SEC. 9. CAPITALIZATION AND ORGANIZATION OF THE CORPORATION AND THE INSURANCE
CORPORATION.
(1) CAPITALIZATION OF THE CORPORATION-
(A) VOTING COMMON STOCK- Effective for any fiscal year only to such
extent and in such amounts as are provided in advance in appropriation
Acts, the Secretary shall subscribe for and purchase, in each of the 3
years following the date of enactment of this Act, voting common stock of
the Corporation having an aggregate purchase price in each year of
$1,000,000,000, except that no such purchase shall occur after the
transition date.
(B) LIMITATION ON SALE OF SECURITIES BY SECRETARY- Securities
purchased by the Secretary may not be sold or otherwise transferred by the
Secretary unless such sale or transfer is effected pursuant to section 13
or is explicitly authorized by an Act of Congress.
(2) CAPITALIZATION OF THE INSURANCE CORPORATION-
(A) IN GENERAL- The Corporation may subscribe for and purchase voting
common stock of the Insurance Corporation in such amounts and at such
times as the board of directors of the Corporation shall from time to time
consider appropriate.
(B) LIMITATION ON INVESTMENT BY CORPORATION- Not more than 25 percent
of the capital, surplus, and retained earnings of the Corporation may be
invested by the Corporation in the Insurance Corporation without the
consent of the Secretary, measured at the time of any such
investment.
(3) REPURCHASE OF OUTSTANDING OBLIGATIONS- The Corporation and the
Insurance Corporation may purchase in the open market any of their
respective outstanding obligations at any time and at any price.

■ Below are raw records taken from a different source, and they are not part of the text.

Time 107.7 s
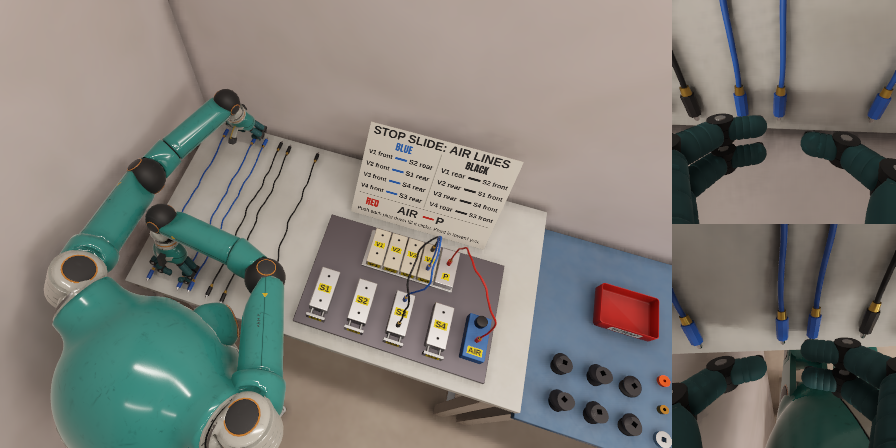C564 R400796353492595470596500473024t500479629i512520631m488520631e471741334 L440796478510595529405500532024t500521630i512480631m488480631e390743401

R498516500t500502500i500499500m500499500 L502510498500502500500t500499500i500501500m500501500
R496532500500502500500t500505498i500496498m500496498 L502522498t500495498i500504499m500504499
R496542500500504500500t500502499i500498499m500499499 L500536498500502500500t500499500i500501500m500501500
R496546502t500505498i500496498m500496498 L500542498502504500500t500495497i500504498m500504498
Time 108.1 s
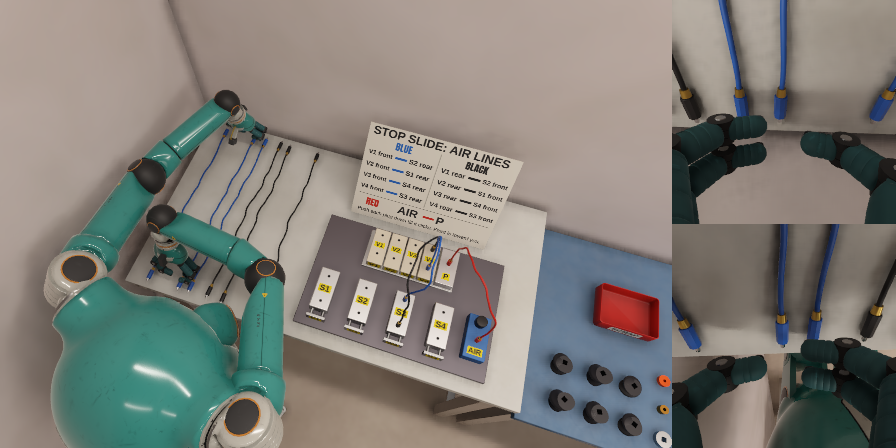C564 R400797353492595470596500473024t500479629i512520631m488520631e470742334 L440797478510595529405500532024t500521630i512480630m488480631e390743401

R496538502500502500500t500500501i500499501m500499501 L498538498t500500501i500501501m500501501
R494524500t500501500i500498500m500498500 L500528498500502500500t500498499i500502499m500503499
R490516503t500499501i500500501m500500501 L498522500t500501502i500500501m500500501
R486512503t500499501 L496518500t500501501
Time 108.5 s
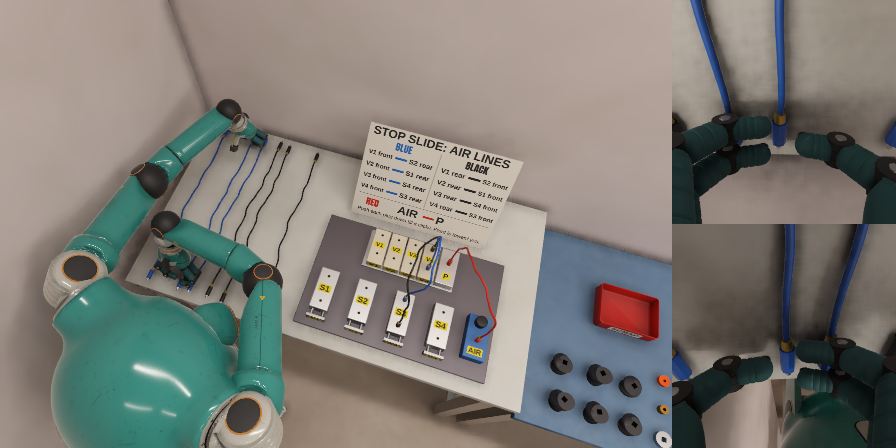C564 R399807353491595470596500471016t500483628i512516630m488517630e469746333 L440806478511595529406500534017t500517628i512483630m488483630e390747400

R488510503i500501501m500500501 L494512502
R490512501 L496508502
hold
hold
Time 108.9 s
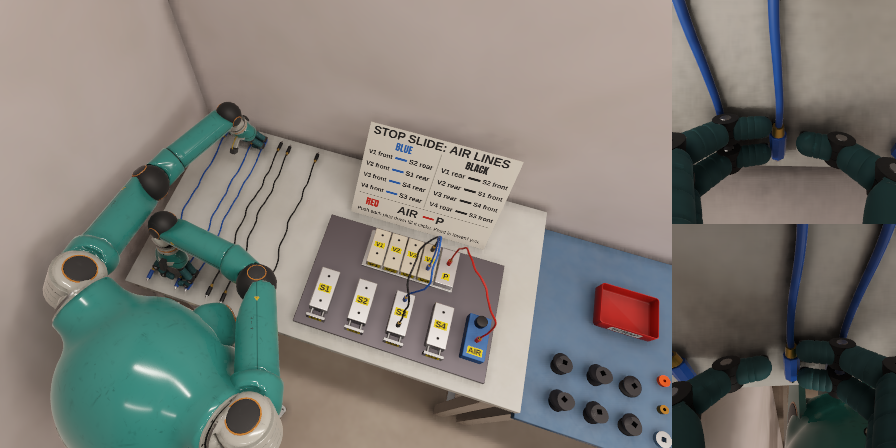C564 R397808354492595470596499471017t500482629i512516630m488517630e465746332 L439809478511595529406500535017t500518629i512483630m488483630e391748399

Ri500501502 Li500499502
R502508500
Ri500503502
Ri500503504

(b) PLACE OF BUSINESS AND GOVERNING LAW-
(A) PRINCIPAL OFFICE- The Corporation shall maintain its principal
office in the District of Columbia, and shall be deemed, for purposes of
venue in civil actions, to be a resident of the District of
Columbia.
(B) APPLICABILITY OF DISTRICT OF COLUMBIA BUSINESS CORPORATION ACT- To
the extent not inconsistent with this Act, the Corporation shall be
subject to the District of Columbia Business Corporation Act.
(2) INSURANCE CORPORATION-
(A) PLACE OF BUSINESS- The Insurance Corporation shall maintain its
principal office in the District of Columbia, and shall be deemed, for
purposes of venue in civil actions, to be a resident thereof.
(B) APPLICABILITY OF DISTRICT OF COLUMBIA BUSINESS CORPORATION ACT- To
the extent not inconsistent with this Act, the Insurance Corporation shall
be subject to the District of Columbia Business Corporation Act.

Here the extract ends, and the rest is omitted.